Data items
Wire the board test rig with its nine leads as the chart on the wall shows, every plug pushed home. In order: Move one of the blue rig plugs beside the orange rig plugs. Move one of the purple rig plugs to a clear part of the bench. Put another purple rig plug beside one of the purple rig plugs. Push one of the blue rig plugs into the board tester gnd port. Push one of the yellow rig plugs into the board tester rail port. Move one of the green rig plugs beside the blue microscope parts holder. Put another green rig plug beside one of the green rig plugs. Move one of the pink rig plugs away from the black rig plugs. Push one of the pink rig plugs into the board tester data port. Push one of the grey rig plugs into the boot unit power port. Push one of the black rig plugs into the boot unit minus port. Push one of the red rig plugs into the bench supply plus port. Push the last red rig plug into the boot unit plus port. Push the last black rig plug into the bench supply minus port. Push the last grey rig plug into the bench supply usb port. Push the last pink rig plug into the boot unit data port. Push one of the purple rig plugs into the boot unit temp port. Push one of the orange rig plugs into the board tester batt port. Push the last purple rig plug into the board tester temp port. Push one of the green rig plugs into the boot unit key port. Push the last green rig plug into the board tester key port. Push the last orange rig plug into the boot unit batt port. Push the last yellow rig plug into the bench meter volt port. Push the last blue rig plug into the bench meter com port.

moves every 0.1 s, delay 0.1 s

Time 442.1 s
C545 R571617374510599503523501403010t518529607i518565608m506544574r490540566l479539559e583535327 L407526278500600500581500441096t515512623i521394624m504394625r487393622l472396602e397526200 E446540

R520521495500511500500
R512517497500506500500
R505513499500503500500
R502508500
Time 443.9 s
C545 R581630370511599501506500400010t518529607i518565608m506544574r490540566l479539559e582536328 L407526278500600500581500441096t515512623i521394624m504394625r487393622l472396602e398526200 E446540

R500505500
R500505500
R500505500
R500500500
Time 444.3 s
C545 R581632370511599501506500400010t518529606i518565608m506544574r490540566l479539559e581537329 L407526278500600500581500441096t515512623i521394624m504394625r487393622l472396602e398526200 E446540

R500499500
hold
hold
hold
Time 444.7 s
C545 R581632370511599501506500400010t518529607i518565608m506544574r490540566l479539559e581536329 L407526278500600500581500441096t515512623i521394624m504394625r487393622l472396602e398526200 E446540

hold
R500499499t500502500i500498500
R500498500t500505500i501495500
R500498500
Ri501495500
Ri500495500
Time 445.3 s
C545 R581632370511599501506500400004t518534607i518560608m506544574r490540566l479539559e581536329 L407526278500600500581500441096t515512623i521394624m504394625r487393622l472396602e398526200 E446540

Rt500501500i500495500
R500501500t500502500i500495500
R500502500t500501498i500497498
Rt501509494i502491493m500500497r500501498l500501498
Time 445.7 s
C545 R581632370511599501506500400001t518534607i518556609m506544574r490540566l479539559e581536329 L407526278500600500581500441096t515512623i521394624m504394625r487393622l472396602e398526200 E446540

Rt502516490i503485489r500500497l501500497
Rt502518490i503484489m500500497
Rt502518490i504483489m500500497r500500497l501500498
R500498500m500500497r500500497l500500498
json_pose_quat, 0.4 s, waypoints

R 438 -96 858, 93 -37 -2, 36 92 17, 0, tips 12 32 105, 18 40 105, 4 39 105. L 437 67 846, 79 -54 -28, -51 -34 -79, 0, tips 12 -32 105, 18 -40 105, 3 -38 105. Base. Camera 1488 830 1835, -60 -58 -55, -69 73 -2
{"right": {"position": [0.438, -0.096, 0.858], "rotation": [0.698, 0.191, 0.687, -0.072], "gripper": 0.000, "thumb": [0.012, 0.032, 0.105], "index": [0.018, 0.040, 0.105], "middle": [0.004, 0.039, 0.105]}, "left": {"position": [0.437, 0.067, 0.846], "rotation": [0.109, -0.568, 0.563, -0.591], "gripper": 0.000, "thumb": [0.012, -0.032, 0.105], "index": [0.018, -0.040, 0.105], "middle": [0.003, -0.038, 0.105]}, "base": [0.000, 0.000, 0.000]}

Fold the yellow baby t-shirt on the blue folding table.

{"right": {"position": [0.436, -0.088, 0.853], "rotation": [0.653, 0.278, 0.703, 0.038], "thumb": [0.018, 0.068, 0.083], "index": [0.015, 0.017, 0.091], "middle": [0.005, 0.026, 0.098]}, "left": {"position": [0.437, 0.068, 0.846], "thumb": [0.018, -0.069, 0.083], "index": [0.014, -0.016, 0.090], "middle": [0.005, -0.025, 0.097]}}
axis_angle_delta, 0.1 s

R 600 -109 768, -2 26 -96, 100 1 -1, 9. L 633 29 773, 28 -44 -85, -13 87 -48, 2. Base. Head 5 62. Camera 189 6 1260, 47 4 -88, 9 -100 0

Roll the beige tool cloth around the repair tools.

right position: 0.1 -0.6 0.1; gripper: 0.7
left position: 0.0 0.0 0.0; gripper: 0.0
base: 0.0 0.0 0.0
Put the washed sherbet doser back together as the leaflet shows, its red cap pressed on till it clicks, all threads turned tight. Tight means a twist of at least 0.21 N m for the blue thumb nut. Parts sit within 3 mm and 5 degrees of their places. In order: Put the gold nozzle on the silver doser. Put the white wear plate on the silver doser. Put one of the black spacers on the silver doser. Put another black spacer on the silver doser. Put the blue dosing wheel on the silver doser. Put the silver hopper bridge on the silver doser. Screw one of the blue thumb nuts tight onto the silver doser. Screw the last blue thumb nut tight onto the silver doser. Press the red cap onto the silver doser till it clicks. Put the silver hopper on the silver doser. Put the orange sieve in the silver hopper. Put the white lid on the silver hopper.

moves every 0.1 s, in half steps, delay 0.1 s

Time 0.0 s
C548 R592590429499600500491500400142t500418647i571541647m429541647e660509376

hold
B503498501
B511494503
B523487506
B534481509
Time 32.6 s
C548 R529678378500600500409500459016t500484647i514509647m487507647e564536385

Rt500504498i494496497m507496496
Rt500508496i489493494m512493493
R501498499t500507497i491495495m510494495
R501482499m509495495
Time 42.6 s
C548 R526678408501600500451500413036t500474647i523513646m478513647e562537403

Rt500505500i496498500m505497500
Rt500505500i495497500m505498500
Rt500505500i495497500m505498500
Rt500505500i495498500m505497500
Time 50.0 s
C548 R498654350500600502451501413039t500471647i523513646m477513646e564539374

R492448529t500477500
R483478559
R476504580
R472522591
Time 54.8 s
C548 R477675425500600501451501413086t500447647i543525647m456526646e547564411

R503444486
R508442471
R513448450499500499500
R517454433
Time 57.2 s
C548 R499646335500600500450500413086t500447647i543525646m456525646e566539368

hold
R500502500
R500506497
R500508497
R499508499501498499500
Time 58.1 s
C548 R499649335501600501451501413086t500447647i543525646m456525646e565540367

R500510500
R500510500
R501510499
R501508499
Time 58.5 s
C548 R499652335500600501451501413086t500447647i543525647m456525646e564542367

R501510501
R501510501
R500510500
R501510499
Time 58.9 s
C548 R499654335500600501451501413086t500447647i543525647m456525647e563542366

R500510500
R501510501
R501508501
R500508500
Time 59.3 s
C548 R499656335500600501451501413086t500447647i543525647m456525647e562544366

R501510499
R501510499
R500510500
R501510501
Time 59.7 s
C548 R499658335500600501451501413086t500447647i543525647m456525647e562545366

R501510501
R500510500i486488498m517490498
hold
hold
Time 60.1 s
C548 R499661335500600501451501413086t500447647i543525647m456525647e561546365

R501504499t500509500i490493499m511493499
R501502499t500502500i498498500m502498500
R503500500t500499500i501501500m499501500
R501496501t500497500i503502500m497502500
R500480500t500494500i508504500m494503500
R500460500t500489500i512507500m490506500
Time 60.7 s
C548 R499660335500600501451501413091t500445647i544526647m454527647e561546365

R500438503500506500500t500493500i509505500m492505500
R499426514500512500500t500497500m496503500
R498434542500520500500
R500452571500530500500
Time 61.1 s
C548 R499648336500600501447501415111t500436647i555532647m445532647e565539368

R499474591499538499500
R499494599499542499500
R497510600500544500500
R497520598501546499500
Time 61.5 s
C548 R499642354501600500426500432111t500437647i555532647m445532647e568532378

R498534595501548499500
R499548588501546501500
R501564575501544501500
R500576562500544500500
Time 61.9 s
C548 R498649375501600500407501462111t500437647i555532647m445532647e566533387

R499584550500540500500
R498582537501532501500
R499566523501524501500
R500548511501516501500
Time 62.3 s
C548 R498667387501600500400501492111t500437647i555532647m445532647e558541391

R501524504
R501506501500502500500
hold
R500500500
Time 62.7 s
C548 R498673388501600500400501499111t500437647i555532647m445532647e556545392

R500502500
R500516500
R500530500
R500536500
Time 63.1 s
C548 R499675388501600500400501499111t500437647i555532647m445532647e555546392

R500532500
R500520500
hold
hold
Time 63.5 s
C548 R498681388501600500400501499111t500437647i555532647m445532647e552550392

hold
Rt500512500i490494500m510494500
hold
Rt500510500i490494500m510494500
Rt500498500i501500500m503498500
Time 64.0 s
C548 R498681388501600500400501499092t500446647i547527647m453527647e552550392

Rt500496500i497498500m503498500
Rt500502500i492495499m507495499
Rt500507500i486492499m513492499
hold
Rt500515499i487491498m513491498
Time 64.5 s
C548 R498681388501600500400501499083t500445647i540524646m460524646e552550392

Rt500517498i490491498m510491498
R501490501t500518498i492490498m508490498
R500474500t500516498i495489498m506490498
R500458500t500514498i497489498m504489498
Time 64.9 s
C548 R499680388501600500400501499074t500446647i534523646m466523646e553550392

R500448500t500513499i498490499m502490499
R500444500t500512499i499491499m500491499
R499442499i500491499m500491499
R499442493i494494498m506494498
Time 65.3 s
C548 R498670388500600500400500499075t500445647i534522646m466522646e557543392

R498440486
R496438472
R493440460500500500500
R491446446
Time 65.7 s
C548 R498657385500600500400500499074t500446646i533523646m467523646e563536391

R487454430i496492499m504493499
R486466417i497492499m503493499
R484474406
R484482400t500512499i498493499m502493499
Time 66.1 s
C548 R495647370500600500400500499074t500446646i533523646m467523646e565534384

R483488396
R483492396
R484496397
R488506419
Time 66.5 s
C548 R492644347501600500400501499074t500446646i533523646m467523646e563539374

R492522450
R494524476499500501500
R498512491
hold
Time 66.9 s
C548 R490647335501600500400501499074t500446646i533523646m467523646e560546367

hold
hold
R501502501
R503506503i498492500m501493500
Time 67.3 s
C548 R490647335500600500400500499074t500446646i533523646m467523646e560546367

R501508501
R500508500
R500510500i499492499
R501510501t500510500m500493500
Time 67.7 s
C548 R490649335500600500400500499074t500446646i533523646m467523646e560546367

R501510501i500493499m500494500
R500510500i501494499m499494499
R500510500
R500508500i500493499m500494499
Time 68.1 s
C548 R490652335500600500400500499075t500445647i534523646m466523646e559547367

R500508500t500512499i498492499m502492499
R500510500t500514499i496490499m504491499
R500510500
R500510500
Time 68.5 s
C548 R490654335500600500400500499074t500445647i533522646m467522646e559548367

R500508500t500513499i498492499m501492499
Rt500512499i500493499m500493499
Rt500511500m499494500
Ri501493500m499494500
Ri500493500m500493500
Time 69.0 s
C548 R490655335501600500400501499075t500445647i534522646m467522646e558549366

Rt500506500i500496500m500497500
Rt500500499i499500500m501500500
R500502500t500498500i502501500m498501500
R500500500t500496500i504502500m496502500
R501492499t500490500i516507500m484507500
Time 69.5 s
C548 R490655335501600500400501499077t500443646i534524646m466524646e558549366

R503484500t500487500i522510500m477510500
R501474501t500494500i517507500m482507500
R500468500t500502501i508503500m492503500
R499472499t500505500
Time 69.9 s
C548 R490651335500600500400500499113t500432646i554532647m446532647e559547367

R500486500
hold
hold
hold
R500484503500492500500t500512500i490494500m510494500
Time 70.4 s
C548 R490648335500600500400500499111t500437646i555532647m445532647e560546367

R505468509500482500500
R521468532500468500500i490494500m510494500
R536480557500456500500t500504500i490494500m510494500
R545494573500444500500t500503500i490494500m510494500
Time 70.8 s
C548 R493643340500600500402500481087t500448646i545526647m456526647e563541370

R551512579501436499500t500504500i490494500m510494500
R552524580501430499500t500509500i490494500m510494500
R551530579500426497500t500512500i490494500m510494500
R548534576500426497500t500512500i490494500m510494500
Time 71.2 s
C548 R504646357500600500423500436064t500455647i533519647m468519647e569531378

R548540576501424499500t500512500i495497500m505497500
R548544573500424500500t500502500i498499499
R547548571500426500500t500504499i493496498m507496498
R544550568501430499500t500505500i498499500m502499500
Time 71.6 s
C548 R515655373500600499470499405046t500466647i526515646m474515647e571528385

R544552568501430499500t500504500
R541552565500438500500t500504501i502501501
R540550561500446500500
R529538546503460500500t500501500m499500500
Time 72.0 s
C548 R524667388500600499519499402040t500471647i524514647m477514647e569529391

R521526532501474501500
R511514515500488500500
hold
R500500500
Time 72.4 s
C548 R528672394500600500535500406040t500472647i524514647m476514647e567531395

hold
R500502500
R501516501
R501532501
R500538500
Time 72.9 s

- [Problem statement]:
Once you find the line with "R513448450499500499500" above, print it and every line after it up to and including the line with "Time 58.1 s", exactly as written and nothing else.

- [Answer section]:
R513448450499500499500
R517454433
Time 57.2 s
C548 R499646335500600500450500413086t500447647i543525646m456525646e566539368

hold
R500502500
R500506497
R500508497
R499508499501498499500
Time 58.1 s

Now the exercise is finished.